A bus takes me to the spaceport. I give my passport information to an attendant at the terminal, and wait outside at a sitting area near the boarding ramp. After hearing there will be a delay, I buy a pack of ancients, not because I am caving into my addiction again, but because there is one final thing I’ll have to temporarily break my vow for.
For Isaac.
I light the ancient with the lighter, watching as the Dream turns to flame, and take a drag. I look back at all the things he was and did. I don’t hate him at all for when I was punished—he even said sorry. I just miss him. I really fucking miss him. I keep thinking, I’ll just wake up tomorrow and there he’ll be, sitting in the foxhole with me. But now he is dead. Dead on a planet that will never know about him. Dead from a war that will never remember him.
I will remember him. I toss the ancient onto the ground and twist my shoe over it for the last time. “Goodbye Isaac, I love you. I will carry your dreams.”
The spaceship jolts and then shakes as we take off through the atmosphere towards Hope Arc station. I look out at the heavens and see the breathtaking sphere of Nova Terra. You wouldn’t think there is a devastating war happening on its surface from here in space, where everything is magnificent and pure in its beauty.

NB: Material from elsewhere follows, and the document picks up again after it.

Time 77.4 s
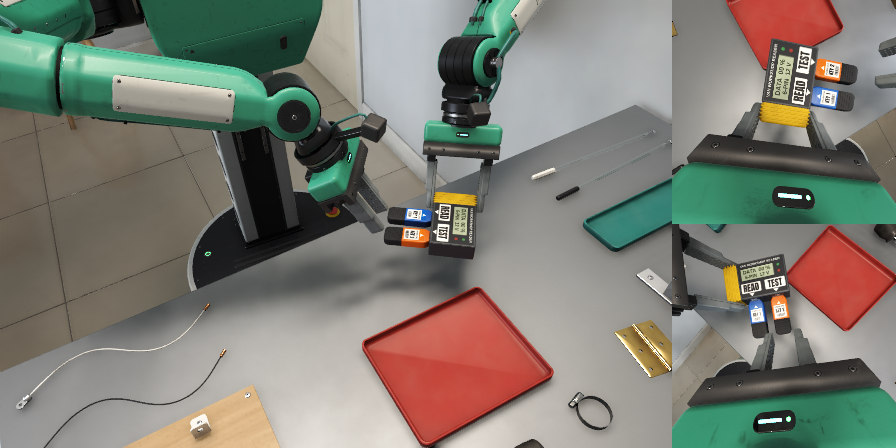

I was on this planet for a while now. I helped liberate Jericho, won a medal at Tionem for heroic action, meet a gorgeous girl, thwarted the rebel rising of Khaf’Jadeed, and to the military and reporters, died heroically in the Kuplar province trying to save a besieged regiment. That is what the media and Party will report of me back to Earth. Of the good the Coalition has done on Nova Terra.
What did I really do? I came to this lost planet at the will of the Party and United Nations. Got the shit beat out of me assaulting Jericho. Then I was given a medal for killing a defenseless alien—his blue beautiful eyes still emanate in my mind as if he was before me right now. Next I liberated Khaf’Jadeed, by massacring every innocent there that got in the way of Hannibal’s flawless victory plans for the Party. I became a hunter, killing fellow humans, and became hated by every Terran on this planet. Finally, I somehow survived that horrible ambush where we received our turn of useless bloodshed and slaughter.
And all for what?
For what can I say I did these things? I lost the person I was when I entered Parris Island. I joined for a good cause, and they perverted it, destroyed it alongside me. I like to think sometimes, maybe if I went back to that base, and walked backwards out of the entrance and down the steps I would bump into my old self, my lost soul. And maybe, I could get it back. Hop into its shoes right there, and runaway, never looking back. But the reality is worse than that. My soul left in fragments, in pieces like petals from a rose shaken by the wind. Like this planet, parts of it disappeared from every engagement. Every narrow escape form death. Every killing of another soul. And I am convinced that all those Herculeans that died—not because they were any better than us, they fucking started the war—but because they are also living creatures, because they too have souls, helped those petals wither away, fall off, or get crushed by the marching boot. Ultimately, my soul was taken away petal by petal till only the shell, till only the dry black thorny stem of Peter remained.